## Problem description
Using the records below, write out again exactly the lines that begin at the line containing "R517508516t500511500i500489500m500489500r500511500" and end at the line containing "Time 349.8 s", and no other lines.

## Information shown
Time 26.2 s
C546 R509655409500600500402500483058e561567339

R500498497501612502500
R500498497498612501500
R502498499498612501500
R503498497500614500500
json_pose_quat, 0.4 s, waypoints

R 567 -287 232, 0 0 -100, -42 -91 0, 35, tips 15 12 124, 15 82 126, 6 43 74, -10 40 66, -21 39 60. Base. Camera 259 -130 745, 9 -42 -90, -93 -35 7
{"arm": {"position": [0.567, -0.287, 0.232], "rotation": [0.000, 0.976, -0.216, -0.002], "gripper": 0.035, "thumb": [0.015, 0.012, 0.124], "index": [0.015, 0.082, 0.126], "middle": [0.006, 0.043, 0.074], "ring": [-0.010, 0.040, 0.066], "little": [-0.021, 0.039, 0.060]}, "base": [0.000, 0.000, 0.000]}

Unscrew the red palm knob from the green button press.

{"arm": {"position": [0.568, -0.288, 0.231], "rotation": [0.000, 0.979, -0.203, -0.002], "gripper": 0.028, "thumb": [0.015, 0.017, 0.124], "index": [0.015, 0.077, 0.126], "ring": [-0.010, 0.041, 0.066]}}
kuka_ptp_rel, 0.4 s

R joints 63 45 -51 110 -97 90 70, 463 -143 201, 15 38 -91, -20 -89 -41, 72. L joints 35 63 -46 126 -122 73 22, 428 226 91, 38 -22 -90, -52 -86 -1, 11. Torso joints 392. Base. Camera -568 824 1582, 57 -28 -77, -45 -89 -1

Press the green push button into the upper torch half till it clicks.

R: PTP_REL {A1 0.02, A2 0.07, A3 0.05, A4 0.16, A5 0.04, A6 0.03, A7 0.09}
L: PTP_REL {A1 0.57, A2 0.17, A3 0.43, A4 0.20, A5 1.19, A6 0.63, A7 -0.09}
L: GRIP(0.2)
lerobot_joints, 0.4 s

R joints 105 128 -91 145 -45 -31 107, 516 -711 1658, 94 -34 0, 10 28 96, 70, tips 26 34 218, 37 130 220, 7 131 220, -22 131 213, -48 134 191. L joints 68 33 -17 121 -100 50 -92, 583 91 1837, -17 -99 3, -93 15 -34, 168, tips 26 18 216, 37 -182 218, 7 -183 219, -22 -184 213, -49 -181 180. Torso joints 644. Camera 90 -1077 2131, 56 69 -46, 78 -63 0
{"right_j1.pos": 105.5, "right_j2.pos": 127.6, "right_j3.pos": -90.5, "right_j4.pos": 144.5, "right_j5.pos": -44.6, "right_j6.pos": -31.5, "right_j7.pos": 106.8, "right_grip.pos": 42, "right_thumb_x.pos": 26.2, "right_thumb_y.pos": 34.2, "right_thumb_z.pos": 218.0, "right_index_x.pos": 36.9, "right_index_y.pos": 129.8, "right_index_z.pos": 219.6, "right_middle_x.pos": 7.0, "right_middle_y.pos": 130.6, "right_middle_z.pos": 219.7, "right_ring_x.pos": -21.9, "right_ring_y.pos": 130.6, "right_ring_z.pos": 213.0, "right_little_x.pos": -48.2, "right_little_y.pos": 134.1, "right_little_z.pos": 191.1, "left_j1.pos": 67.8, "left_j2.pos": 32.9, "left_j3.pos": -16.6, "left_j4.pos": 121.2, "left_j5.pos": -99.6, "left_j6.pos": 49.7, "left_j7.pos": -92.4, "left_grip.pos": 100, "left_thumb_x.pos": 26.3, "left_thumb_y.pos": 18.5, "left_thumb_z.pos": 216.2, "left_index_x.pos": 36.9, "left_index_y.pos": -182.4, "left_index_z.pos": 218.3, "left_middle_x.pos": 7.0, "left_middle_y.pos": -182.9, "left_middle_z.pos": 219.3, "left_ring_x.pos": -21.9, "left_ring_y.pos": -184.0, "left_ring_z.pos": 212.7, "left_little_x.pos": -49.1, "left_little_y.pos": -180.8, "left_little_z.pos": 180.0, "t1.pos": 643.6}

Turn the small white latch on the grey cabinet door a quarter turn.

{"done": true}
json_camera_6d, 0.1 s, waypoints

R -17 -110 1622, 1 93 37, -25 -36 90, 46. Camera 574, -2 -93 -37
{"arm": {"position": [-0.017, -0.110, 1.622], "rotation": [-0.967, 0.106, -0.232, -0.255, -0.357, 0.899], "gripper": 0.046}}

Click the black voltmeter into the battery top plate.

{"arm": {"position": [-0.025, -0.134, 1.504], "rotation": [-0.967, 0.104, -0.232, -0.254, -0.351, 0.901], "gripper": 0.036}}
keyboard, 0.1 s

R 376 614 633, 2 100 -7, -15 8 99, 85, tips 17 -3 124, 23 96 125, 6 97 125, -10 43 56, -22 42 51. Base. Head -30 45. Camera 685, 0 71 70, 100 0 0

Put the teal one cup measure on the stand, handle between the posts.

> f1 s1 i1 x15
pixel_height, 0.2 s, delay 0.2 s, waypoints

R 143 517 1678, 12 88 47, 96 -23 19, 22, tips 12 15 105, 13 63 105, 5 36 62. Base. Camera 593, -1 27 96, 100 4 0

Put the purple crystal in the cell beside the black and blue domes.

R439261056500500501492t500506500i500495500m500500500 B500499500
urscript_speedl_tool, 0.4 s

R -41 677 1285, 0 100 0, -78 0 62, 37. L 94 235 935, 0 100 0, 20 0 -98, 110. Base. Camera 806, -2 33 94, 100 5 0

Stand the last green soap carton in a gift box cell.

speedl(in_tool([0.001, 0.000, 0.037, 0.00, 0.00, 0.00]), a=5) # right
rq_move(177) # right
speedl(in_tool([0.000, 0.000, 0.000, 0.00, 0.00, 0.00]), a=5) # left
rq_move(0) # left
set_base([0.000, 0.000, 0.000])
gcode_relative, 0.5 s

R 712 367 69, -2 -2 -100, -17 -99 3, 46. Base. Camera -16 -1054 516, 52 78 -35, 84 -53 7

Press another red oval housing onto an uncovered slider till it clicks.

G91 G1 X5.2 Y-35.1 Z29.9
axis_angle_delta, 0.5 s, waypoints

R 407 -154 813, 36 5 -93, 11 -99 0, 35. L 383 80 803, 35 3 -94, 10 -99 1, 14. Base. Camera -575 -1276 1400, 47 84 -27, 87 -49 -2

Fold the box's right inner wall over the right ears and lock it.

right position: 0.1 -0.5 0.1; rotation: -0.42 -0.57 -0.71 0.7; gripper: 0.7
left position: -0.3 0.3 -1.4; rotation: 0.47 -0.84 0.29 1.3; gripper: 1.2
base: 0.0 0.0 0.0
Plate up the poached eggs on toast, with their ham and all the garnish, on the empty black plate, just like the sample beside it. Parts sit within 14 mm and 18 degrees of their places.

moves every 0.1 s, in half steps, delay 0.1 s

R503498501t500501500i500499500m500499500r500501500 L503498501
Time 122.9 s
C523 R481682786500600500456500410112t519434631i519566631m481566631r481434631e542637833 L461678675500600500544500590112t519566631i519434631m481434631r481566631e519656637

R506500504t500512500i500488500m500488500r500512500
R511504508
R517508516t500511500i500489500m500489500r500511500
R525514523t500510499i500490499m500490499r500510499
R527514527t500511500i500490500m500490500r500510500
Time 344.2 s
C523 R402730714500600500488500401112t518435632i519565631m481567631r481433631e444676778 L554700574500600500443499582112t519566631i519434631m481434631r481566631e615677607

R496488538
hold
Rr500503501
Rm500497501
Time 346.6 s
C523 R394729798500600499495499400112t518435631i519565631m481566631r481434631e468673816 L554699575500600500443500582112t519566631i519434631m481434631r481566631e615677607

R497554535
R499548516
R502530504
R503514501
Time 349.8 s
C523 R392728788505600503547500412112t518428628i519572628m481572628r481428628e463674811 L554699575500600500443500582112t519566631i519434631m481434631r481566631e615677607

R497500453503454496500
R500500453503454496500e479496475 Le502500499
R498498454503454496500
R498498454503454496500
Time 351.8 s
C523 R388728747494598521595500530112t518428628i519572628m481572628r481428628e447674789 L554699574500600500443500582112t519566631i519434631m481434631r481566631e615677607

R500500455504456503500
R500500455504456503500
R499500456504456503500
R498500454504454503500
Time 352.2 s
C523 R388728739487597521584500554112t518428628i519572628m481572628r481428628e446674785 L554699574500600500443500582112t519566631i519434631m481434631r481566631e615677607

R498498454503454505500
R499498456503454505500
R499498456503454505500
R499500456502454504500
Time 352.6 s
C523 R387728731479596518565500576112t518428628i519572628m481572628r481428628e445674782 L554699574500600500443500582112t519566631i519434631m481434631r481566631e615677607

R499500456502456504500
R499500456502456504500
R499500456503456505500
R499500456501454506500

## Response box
R517508516t500511500i500489500m500489500r500511500
R525514523t500510499i500490499m500490499r500510499
R527514527t500511500i500490500m500490500r500510500
Time 344.2 s
C523 R402730714500600500488500401112t518435632i519565631m481567631r481433631e444676778 L554700574500600500443499582112t519566631i519434631m481434631r481566631e615677607

R496488538
hold
Rr500503501
Rm500497501
Time 346.6 s
C523 R394729798500600499495499400112t518435631i519565631m481566631r481434631e468673816 L554699575500600500443500582112t519566631i519434631m481434631r481566631e615677607

R497554535
R499548516
R502530504
R503514501
Time 349.8 s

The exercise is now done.